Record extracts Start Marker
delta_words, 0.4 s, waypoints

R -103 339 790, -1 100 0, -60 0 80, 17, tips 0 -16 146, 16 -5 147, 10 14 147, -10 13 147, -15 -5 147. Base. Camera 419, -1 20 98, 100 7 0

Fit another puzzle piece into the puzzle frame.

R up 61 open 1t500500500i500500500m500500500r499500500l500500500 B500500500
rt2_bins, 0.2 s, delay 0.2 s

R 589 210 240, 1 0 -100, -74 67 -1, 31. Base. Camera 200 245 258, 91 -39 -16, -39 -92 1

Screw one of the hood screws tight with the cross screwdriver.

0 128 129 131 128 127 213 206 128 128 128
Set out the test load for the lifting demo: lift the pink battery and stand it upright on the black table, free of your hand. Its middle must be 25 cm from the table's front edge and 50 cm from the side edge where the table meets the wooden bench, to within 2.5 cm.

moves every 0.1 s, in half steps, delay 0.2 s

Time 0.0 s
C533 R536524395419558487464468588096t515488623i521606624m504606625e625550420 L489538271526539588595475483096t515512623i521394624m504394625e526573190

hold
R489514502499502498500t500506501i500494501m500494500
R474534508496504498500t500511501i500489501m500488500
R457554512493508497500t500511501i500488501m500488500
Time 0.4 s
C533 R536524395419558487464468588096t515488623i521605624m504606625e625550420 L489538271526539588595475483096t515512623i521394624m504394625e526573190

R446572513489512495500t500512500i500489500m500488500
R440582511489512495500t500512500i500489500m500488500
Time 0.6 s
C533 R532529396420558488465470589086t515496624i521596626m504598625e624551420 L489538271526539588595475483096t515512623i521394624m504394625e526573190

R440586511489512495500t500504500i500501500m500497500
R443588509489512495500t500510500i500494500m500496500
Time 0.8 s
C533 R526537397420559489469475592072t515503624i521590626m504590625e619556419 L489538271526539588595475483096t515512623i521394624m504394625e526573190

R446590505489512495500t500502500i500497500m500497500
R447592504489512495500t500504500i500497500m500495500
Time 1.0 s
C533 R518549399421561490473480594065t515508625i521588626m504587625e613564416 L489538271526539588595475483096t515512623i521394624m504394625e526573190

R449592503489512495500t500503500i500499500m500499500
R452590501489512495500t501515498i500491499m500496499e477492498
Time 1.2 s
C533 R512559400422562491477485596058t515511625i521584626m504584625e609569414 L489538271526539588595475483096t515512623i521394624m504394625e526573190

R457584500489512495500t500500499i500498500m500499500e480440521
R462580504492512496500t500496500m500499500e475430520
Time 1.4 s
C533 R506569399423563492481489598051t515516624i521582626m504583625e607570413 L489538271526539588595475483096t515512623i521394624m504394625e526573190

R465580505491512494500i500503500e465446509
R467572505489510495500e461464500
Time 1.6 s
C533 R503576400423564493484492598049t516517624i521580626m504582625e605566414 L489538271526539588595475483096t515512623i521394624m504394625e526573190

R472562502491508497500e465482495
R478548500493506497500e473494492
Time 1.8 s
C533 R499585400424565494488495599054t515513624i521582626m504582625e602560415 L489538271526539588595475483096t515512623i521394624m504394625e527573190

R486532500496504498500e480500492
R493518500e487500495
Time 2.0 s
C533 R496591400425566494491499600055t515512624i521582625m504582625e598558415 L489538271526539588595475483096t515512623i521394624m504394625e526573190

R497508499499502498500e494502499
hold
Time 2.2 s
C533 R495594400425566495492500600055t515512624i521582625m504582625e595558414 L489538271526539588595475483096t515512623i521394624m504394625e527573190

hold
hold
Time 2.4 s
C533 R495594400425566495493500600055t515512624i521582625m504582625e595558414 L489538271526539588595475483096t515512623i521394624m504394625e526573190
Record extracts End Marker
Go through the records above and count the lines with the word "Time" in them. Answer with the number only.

12